This tutorial will explain various approaches with examples on how to modify / update existing column values in a dataframe.

PySpark: Dataframe Modify Columns

This tutorial will explain various approaches with examples on how to modify / update existing column values in a dataframe. Below listed topics will be explained with examples on this page, click on item in below list and it will take you to the respective section of the page:


Update Column using withColumn: withColumn() function can be used on a dataframe to either add a new column or replace an existing column that has same name. withColumn() function can cause performance issues and even "StackOverflowException" if it is called multiple times using loop to add multiple columns.
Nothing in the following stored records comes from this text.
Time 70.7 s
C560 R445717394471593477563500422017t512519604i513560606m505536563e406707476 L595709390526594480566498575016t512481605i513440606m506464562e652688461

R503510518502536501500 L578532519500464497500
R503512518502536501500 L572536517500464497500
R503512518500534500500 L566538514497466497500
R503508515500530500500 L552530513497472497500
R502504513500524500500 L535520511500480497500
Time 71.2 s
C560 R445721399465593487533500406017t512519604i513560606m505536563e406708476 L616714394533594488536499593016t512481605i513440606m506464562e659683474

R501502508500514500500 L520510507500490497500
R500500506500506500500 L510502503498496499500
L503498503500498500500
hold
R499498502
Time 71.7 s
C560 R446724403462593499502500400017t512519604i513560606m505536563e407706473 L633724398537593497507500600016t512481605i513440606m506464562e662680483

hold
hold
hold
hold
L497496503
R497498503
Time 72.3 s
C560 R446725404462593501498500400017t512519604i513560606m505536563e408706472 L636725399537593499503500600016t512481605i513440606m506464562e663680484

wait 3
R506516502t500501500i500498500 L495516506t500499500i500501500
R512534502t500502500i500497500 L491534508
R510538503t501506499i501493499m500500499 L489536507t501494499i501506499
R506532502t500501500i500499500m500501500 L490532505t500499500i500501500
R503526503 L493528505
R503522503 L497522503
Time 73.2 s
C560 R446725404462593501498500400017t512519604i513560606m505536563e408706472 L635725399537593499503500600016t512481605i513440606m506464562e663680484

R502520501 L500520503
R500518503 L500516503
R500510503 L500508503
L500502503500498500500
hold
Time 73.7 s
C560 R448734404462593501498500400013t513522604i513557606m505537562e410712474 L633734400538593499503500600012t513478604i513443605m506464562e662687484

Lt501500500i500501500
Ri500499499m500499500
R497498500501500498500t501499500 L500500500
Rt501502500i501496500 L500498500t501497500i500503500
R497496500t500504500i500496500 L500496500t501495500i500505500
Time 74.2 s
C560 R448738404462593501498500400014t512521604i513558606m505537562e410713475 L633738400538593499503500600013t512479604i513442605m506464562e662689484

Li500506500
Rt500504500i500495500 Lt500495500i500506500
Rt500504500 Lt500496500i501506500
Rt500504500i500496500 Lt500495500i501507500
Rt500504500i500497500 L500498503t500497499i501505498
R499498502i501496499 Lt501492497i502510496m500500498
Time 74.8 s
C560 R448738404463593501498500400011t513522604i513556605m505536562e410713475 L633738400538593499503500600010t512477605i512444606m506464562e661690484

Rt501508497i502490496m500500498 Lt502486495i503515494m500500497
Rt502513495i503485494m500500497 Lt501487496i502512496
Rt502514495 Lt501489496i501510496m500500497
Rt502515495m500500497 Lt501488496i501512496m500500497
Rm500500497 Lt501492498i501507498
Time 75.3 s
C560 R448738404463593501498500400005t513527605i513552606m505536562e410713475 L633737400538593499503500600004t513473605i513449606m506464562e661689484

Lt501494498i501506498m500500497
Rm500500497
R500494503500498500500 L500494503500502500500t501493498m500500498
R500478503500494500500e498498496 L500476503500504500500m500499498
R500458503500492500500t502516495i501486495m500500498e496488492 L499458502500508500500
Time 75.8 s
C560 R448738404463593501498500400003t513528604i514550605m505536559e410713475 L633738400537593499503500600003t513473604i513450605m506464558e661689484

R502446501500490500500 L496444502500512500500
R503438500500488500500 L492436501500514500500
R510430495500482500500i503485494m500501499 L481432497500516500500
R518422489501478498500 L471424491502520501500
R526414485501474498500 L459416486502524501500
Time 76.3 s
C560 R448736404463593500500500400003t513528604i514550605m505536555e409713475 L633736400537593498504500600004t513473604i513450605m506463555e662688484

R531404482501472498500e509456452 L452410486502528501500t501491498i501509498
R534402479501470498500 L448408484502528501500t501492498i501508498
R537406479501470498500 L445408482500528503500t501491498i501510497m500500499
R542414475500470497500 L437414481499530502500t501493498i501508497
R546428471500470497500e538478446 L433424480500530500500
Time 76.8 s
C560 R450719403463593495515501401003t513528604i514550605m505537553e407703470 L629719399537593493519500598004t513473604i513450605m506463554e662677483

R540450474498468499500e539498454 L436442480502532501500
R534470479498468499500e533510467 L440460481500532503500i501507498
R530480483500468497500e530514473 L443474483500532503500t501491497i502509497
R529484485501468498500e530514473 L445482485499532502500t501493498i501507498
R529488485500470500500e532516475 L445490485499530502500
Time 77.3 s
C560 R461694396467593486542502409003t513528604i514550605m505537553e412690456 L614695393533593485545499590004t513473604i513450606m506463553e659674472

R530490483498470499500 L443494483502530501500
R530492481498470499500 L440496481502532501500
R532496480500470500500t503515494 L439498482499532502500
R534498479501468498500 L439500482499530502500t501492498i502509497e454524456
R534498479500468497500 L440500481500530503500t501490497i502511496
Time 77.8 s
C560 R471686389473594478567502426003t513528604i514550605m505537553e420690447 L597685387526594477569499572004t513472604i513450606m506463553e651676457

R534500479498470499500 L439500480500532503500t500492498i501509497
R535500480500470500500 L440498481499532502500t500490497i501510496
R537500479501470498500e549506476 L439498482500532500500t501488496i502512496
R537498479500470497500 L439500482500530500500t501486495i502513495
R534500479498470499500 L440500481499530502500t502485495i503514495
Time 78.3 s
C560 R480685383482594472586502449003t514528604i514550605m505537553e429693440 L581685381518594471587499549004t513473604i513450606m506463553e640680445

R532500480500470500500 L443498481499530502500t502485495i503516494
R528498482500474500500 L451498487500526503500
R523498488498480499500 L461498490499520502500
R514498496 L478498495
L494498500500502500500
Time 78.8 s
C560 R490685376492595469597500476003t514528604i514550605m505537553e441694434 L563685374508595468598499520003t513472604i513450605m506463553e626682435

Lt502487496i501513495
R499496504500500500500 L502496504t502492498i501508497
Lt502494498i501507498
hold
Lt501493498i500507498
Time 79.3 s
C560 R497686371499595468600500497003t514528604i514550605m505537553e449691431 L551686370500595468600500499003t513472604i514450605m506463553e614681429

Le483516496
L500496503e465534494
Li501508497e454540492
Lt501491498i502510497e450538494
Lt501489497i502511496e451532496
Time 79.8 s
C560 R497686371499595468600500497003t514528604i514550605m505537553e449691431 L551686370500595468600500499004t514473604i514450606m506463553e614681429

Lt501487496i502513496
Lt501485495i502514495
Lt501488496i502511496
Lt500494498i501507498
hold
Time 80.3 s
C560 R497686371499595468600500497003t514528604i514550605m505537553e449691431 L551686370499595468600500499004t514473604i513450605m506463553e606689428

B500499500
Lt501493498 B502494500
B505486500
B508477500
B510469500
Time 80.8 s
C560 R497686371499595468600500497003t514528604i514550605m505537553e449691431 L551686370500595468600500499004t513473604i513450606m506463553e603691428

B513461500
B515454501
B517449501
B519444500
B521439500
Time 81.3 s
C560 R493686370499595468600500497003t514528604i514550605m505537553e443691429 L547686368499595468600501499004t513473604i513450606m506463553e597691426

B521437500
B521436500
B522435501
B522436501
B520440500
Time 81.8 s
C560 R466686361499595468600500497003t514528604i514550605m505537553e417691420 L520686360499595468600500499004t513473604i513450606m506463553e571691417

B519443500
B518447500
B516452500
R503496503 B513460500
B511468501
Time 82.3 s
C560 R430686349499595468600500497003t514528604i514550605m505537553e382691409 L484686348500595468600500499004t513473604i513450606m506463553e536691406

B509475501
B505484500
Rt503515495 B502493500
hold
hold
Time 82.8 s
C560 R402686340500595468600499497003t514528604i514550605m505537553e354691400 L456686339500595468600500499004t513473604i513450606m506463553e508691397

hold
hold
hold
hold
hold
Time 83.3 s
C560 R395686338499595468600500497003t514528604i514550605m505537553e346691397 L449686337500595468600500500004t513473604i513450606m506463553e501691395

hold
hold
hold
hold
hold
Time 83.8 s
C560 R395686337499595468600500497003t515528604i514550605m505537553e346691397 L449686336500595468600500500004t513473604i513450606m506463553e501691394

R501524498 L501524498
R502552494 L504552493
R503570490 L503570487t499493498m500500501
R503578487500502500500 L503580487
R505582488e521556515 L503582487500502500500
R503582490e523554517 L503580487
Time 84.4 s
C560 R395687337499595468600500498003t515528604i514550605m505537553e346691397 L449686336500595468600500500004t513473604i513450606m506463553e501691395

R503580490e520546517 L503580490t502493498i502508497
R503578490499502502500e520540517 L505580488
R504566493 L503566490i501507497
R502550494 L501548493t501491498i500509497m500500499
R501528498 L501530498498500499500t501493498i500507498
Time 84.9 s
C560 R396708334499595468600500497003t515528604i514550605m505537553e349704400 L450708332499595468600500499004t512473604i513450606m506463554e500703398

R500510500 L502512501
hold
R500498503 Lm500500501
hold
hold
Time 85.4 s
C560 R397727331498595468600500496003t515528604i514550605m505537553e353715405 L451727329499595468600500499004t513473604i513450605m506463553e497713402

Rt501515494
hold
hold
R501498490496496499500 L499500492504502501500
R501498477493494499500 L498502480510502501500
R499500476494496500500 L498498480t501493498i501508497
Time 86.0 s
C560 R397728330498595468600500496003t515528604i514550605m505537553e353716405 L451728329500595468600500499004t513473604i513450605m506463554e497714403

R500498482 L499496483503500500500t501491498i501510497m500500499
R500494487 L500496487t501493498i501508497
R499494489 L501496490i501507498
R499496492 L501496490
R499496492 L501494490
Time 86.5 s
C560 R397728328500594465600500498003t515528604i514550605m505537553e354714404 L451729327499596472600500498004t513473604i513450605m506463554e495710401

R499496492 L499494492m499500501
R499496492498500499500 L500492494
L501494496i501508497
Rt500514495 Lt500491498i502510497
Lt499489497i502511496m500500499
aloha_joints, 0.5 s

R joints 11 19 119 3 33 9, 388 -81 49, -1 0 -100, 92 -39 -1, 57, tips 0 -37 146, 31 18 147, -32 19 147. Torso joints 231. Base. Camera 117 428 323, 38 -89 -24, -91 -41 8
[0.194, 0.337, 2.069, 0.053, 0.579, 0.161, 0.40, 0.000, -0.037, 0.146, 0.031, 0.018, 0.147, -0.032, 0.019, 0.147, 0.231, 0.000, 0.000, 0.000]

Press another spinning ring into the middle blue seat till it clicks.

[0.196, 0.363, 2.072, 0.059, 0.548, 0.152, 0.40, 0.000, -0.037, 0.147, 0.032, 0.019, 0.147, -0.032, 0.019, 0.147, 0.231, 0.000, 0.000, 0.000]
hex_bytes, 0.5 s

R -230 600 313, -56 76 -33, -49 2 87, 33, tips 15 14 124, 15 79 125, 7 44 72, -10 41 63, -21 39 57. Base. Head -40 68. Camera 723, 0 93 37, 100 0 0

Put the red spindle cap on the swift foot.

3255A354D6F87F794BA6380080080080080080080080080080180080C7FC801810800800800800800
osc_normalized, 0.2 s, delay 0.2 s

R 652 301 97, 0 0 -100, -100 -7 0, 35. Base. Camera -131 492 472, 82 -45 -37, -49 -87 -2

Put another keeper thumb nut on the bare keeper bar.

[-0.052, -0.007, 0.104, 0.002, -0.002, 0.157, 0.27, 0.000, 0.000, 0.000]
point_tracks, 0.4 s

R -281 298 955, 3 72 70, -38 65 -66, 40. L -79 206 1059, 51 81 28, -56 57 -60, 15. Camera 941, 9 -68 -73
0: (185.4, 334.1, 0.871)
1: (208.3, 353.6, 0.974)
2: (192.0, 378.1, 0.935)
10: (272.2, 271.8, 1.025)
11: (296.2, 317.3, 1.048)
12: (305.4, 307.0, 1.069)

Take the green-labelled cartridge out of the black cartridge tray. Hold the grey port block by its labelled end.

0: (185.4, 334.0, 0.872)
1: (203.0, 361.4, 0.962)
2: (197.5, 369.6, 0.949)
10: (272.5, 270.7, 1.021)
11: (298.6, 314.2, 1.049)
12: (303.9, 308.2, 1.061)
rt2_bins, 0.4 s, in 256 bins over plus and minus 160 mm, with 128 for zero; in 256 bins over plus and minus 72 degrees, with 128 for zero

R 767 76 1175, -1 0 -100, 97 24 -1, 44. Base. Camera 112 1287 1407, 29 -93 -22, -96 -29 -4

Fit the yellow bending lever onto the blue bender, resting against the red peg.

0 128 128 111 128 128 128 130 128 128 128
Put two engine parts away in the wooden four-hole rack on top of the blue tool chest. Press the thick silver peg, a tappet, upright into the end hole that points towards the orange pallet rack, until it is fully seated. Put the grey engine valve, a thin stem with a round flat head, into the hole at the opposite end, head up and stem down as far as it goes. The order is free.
Spark suggests to use "select" function to add multiple columns at once.
Update Column using select: select() function can be used on existing columns to update column or add new column to the dataframe. Only downside is that you have to specify all the columns(list can be accessed using df.columns).
Update Column value based on condition: Column values are updated for db_type column using when() / otherwise functions which are equivalent to CASE / ELSE Statement in SQL.
Update Column value using other dataframe: Column values can be updated using other dataframe with the help of outer joins. You can visit dataframe join page to understand more about joins.
Change Column datatype in dataframe: astype() column function can be used change existing datatype of a column to required one. Please ensure that target datatype should be compatible with source datatype else value will become null.